La conformité dans une entreprise financière est souvent considéré comme un coût, sinon destructrice de valeur. Pourtant, le coût des non-conformités peuvent se traduire par des pertes financières, des sanctions administratives ou judiciaires, des atteintes à l’image de l’entreprise et une perte de clients. Ainsi, le coût des non-conformités visibles représente 3 à 5% des recettes tandis que celles immergées atteignent facilement 10 à 15% du chiffre d’affaires de l’entreprise. Or, la conformité peut constituer un élément de développement.

Un article relativement récent rapporte une étude de LexisNexis Risk Solutions.
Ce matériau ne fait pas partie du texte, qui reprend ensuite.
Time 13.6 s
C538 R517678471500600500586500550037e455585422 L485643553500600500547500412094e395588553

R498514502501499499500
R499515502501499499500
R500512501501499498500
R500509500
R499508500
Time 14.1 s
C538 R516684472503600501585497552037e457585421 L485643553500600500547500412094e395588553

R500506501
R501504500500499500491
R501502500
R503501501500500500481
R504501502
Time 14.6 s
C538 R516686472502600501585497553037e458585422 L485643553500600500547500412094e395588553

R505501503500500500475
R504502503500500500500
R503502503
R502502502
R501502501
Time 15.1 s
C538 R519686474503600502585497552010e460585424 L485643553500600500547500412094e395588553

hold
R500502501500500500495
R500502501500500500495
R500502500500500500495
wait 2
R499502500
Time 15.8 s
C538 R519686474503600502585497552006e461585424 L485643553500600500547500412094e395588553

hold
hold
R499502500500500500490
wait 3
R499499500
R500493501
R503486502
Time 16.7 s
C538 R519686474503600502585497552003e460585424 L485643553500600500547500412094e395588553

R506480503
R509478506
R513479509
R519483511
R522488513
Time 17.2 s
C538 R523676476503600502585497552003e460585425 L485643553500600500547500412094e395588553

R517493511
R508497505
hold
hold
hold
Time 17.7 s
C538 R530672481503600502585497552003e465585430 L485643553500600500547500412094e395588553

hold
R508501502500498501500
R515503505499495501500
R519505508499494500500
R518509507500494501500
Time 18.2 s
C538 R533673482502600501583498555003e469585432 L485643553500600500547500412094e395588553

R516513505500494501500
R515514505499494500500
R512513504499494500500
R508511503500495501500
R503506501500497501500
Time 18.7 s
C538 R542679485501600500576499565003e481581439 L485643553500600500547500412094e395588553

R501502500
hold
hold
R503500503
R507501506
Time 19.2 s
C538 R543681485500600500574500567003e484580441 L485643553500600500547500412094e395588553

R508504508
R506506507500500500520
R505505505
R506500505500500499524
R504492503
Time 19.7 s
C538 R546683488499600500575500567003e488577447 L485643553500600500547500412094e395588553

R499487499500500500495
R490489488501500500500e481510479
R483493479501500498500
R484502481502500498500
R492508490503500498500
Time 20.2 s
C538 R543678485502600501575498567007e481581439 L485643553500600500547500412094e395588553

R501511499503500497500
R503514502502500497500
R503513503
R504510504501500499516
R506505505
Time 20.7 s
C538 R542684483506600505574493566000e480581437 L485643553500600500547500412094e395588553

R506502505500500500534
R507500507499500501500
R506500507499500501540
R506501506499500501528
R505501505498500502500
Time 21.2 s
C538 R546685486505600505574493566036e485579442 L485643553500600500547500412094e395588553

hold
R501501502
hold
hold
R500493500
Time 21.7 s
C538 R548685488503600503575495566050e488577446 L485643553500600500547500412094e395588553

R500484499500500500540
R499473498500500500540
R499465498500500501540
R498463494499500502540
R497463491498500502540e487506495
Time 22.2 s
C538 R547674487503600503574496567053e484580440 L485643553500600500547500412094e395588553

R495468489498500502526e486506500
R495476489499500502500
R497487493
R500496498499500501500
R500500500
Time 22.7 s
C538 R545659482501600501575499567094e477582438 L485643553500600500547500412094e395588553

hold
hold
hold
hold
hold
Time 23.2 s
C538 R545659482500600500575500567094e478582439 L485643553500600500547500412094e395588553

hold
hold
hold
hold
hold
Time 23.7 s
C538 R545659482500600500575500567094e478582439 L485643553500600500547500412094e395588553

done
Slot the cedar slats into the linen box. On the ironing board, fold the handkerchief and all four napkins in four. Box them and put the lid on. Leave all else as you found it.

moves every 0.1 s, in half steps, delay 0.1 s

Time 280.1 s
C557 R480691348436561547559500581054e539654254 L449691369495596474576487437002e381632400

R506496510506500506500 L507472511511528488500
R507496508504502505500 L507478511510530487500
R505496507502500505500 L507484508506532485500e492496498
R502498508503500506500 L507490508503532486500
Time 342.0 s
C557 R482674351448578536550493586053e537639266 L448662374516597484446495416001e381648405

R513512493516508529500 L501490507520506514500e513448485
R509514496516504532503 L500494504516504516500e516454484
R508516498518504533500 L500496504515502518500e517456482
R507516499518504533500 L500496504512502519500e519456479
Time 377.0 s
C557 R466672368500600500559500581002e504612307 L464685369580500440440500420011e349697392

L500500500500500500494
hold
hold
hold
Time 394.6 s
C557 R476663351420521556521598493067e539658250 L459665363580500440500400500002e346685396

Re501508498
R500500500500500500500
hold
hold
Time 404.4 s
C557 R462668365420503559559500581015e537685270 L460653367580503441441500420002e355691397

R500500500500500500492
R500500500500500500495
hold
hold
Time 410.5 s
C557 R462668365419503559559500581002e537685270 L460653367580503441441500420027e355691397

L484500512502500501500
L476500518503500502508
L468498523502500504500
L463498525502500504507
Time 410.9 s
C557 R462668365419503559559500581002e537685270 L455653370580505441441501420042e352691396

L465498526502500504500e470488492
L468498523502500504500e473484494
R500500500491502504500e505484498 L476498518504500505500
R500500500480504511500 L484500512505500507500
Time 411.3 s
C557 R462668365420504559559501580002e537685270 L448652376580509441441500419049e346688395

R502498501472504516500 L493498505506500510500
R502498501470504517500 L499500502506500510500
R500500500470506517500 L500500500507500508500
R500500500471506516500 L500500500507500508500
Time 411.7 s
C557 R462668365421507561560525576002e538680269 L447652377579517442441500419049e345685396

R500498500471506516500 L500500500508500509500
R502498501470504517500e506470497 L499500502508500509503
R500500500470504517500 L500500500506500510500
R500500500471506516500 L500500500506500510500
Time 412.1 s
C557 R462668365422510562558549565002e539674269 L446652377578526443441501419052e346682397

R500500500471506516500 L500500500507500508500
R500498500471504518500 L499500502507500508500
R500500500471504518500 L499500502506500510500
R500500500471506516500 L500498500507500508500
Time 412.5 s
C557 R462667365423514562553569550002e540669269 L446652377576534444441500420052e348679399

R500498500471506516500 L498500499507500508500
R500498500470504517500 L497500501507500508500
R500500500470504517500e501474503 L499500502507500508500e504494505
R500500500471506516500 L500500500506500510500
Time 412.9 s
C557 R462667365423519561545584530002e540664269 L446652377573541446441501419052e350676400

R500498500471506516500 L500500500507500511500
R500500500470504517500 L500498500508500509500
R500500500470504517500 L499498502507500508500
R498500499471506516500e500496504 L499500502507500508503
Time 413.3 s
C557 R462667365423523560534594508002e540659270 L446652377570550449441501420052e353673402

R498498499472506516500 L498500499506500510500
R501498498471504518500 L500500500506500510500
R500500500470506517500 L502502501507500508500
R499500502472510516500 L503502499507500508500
Selon cette étude, la lutte contre le blanchiment des capitaux coûte 18 milliards d’euros aux banques, en hausse de 21% sur les deux dernières années. L’étude prévient que le renforcement de la réglementation devrait encore faire grimper la facture de 16% à 21% selon les établissements en 2017. Mais, le coût est essentiellement porté par les ressources humaines à 73%, contre 27% pour les technologies. En effet, la sécurité financière ne recours pas suffisamment à la technologie. Ainsi, le métier lié à la connaissance client représente ainsi à lui seul 40 % des coûts, mais le facteur humain est un facteur indispensable au succès de la lutte contre la criminalité financière : 97% des banques déclarent qu’elles dépendent avant tout de la vigilance de leur personnel pour la détection des activités suspectes.

Il y a ici non seulement une importante transformation de ces métiers vers une industrialisation, sans pour autant retirer le caractère humain de l’analyse. Sauf qu’il faut aussi mutualiser les données collectées dans le cadre de la LCB-FT avec d’autres directions de l’entreprise, notamment le développement. En effet, les données peuvent servir aussi bien au contrôle et au filtrage mais aussi à répondre aux exigences de la DDA ou à la connaissance de son portefeuille pour proposer les produits adaptés à ses clientèles.

Dès lors, nous avons ici un exemple d’opportunités pour lequel les exigences de la conformité peuvent être utiles aux autres métiers de l’entreprise. C’est peut-être là que repose la transformation de la conformité d’une fonction de gardienne du temple, perçue souvent négativement, en une fonction qui constitue une force de proposition d’une part et un acteur du développement.

D’abord, la conformité doit se décloisonner. Elle reste la référente de ce qui peut être réalisé ou non. Mais, elle doit s’ouvrir aux problématiques actuelles (et futures) de l’entreprise afin de proposer des solutions conformes. Ainsi, sans sortir de son rôle, elle permet de changer la perception des métiers en étant plus en position uniquement défensive, mais en entrant dans une posture constructive. Ce n’est plus la conformité qui empêche de vendre, mais la fonction que l’on vient voir pour résoudre ses difficultés.

Aussi, avec les exigences réglementaires croissantes, la conformité a un rôle à jouer. Elle peut constituer un atout dans la palette commerciale. En effet, aux côtés des produits financiers, des services associés, un package de conformité peut être proposé aux clients professionnels. Le tsunami réglementaire étant ce qu’il est, et n’étant pas près de s’arrêter, il y a là un terrain pour dire que l’entreprise est conforme et que sa fonction conformité peut accompagner les professionnels que peuvent l’être les distributeurs ou les délégataires.

Pour réussir cette mutation, la conformité doit prendre le virage de toutes les transformations : digital, intelligence artificielle, croissance des flux de données, big data, etc. Elle doit accompagner ces changements majeurs et s’en imprégner.